(originally published May 26, 2015)
When I called my parents earlier this month, there was a sense of jubilation and relief when they answered: “You’re the only one who calls us regularly without having to be reminded.” (Which wasn’t exactly true, since I called in response to an email my mother had sent, asking us, the children, what we wanted to do for my father’s 80th birthday. Shall we meet in Houston or Denver? I wanted to vote, emphatically, for Denver; Houston, in July, was a non-starter.) “We haven’t heard back from your brother, but he might be working in Malaysia.” my mother said. “And, as for your sister, well, we never know where she is.”

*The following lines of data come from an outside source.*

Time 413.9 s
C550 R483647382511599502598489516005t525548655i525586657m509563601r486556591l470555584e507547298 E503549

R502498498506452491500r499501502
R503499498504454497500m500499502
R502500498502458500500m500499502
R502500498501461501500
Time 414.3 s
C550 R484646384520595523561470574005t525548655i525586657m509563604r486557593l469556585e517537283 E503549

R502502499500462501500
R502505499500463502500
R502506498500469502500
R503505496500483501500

My sister splits her time between Saigon and San Francisco, with the majority of the split in Saigon. She goes incommunicado for long periods of time, and the family’s only knowledge of her whereabouts are what we glean from Facebook posts. Of the siblings, she’s moved the farthest away, both physically and psychically.
It wasn’t always this way. My brother moved away first, after college, to work in Midland, Texas, never to return; I left next, fleeing to the East Coast for college, though I moved back to Colorado periodically, in between jobs. But my sister followed the path that had been set out for her: living at home, teaching for Denver Public Schools, being the obedient daughter. Maybe, in that way, she was like Little Edie. The one who stayed behind. The one who put her life on hold. The one who deferred her dreams until they had congealed into an amalgam of love, guilt and resentment.

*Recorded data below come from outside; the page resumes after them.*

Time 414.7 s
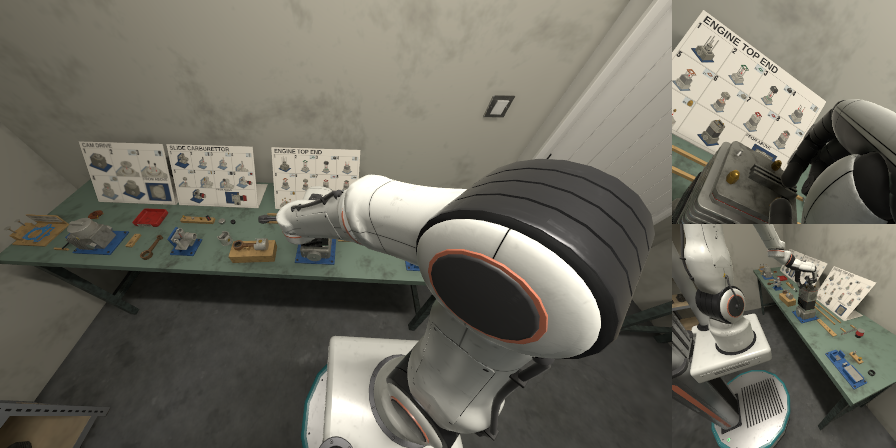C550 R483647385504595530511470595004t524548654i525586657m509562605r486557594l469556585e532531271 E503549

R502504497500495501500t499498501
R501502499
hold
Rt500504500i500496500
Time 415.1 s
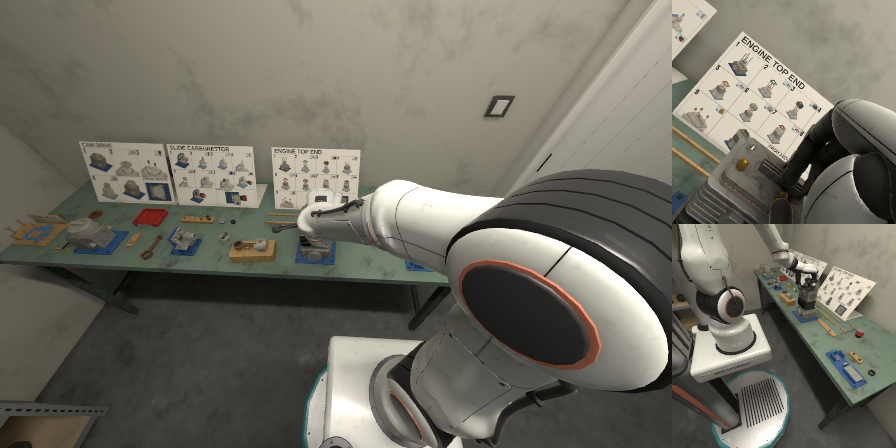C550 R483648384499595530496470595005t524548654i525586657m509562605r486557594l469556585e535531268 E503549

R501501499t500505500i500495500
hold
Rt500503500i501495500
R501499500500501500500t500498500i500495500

At times, I can sometimes understand that resentment. My mother gets stuck on an endless loop of worry—When will the University offer you a full time job? Do you have health insurance? When was the last time you went to the dentist? Despite her best intentions, she can be smothering, oppressive, a presence that demands attention.
Little Edie only left Grey Gardens once her mother had died. She went to New York, had a cabaret act, and, at 60, became the star she had always wanted to be. She burst forth onto the stage of Reno Sweeney for eight shows, enrobed in a crimson gown with a swath of red-painted plastic leaves on draping her shoulder like fire.

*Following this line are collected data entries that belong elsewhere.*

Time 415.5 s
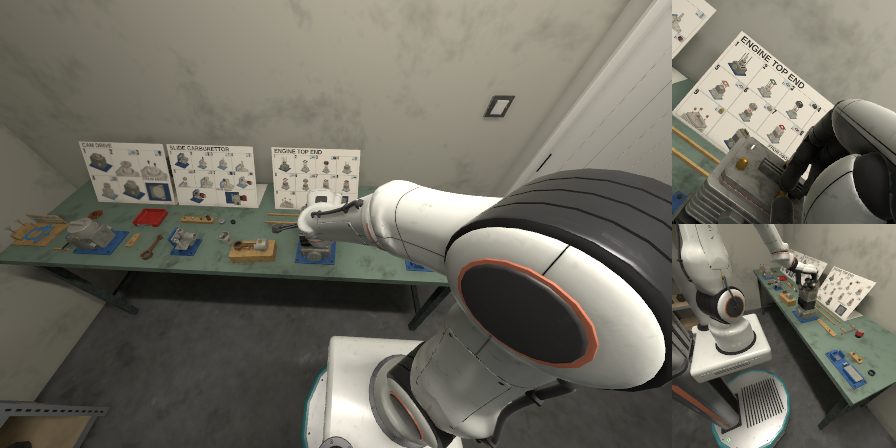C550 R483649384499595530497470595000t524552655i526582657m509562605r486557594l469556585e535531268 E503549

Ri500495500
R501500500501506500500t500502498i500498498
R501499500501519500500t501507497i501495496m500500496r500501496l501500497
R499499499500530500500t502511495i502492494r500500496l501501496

My sister, too, escaped. First into her own apartment, then into her soon-to-be husband’s condo. She decided: she’d get her MBA and leave the teaching profession all together. But on the way, she found a second husband, all the way on the East Coast, and, finally, Vietnam, and a possible third husband in San Francisco. And I see her, living the life she thinks she was denied all those years ago: the endless parties, the clothes that exude glamour and youth, the carefully constructed of her make-up and hair. And I see her still: parading in circles for the camera, picking the best costume to wear for the day, trying to keep the line between the past and the present.